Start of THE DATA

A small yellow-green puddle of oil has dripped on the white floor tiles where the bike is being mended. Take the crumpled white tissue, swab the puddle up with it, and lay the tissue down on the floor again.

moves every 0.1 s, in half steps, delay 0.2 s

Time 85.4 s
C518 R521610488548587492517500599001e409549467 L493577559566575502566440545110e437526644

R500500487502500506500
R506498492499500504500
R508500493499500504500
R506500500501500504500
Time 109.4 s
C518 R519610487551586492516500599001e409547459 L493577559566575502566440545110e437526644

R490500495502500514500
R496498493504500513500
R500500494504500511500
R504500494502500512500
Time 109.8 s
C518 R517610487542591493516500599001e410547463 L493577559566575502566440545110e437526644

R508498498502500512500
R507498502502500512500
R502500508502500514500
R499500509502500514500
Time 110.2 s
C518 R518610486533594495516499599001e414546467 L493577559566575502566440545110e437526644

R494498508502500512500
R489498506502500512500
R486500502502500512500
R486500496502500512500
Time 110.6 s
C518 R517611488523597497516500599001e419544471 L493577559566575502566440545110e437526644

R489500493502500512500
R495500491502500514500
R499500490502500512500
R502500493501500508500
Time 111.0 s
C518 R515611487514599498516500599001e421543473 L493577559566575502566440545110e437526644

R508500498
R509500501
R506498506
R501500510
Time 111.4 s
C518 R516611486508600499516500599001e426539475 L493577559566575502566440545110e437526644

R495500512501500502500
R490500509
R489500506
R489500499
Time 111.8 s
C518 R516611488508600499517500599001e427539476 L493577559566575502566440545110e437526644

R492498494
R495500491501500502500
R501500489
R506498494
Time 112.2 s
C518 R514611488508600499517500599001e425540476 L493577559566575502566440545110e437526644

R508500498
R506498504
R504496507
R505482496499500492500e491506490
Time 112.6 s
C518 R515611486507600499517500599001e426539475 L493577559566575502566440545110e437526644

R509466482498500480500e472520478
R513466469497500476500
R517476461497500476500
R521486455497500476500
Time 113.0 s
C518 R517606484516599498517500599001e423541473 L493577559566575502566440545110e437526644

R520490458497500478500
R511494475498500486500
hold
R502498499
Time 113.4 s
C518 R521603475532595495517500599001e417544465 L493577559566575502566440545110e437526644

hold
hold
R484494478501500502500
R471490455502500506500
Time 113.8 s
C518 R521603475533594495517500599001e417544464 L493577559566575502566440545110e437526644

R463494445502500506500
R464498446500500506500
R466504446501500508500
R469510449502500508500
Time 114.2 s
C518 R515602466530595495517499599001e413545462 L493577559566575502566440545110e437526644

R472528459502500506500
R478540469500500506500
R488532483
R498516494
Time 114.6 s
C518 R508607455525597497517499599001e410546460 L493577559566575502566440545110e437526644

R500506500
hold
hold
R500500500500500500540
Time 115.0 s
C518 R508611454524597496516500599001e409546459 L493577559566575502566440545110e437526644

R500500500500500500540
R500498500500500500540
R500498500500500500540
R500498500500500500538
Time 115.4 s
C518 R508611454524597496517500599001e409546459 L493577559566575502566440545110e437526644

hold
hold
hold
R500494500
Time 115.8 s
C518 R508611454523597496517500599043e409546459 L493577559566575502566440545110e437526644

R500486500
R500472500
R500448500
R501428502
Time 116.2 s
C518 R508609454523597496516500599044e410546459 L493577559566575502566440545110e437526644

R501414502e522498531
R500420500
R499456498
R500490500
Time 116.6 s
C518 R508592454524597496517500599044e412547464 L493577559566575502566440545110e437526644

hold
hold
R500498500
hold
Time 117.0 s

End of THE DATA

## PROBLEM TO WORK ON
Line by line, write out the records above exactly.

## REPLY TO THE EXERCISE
A small yellow-green puddle of oil has dripped on the white floor tiles where the bike is being mended. Take the crumpled white tissue, swab the puddle up with it, and lay the tissue down on the floor again.

moves every 0.1 s, in half steps, delay 0.2 s

Time 85.4 s
C518 R521610488548587492517500599001e409549467 L493577559566575502566440545110e437526644

R500500487502500506500
R506498492499500504500
R508500493499500504500
R506500500501500504500
Time 109.4 s
C518 R519610487551586492516500599001e409547459 L493577559566575502566440545110e437526644

R490500495502500514500
R496498493504500513500
R500500494504500511500
R504500494502500512500
Time 109.8 s
C518 R517610487542591493516500599001e410547463 L493577559566575502566440545110e437526644

R508498498502500512500
R507498502502500512500
R502500508502500514500
R499500509502500514500
Time 110.2 s
C518 R518610486533594495516499599001e414546467 L493577559566575502566440545110e437526644

R494498508502500512500
R489498506502500512500
R486500502502500512500
R486500496502500512500
Time 110.6 s
C518 R517611488523597497516500599001e419544471 L493577559566575502566440545110e437526644

R489500493502500512500
R495500491502500514500
R499500490502500512500
R502500493501500508500
Time 111.0 s
C518 R515611487514599498516500599001e421543473 L493577559566575502566440545110e437526644

R508500498
R509500501
R506498506
R501500510
Time 111.4 s
C518 R516611486508600499516500599001e426539475 L493577559566575502566440545110e437526644

R495500512501500502500
R490500509
R489500506
R489500499
Time 111.8 s
C518 R516611488508600499517500599001e427539476 L493577559566575502566440545110e437526644

R492498494
R495500491501500502500
R501500489
R506498494
Time 112.2 s
C518 R514611488508600499517500599001e425540476 L493577559566575502566440545110e437526644

R508500498
R506498504
R504496507
R505482496499500492500e491506490
Time 112.6 s
C518 R515611486507600499517500599001e426539475 L493577559566575502566440545110e437526644

R509466482498500480500e472520478
R513466469497500476500
R517476461497500476500
R521486455497500476500
Time 113.0 s
C518 R517606484516599498517500599001e423541473 L493577559566575502566440545110e437526644

R520490458497500478500
R511494475498500486500
hold
R502498499
Time 113.4 s
C518 R521603475532595495517500599001e417544465 L493577559566575502566440545110e437526644

hold
hold
R484494478501500502500
R471490455502500506500
Time 113.8 s
C518 R521603475533594495517500599001e417544464 L493577559566575502566440545110e437526644

R463494445502500506500
R464498446500500506500
R466504446501500508500
R469510449502500508500
Time 114.2 s
C518 R515602466530595495517499599001e413545462 L493577559566575502566440545110e437526644

R472528459502500506500
R478540469500500506500
R488532483
R498516494
Time 114.6 s
C518 R508607455525597497517499599001e410546460 L493577559566575502566440545110e437526644

R500506500
hold
hold
R500500500500500500540
Time 115.0 s
C518 R508611454524597496516500599001e409546459 L493577559566575502566440545110e437526644

R500500500500500500540
R500498500500500500540
R500498500500500500540
R500498500500500500538
Time 115.4 s
C518 R508611454524597496517500599001e409546459 L493577559566575502566440545110e437526644

hold
hold
hold
R500494500
Time 115.8 s
C518 R508611454523597496517500599043e409546459 L493577559566575502566440545110e437526644

R500486500
R500472500
R500448500
R501428502
Time 116.2 s
C518 R508609454523597496516500599044e410546459 L493577559566575502566440545110e437526644

R501414502e522498531
R500420500
R499456498
R500490500
Time 116.6 s
C518 R508592454524597496517500599044e412547464 L493577559566575502566440545110e437526644

hold
hold
R500498500
hold
Time 117.0 s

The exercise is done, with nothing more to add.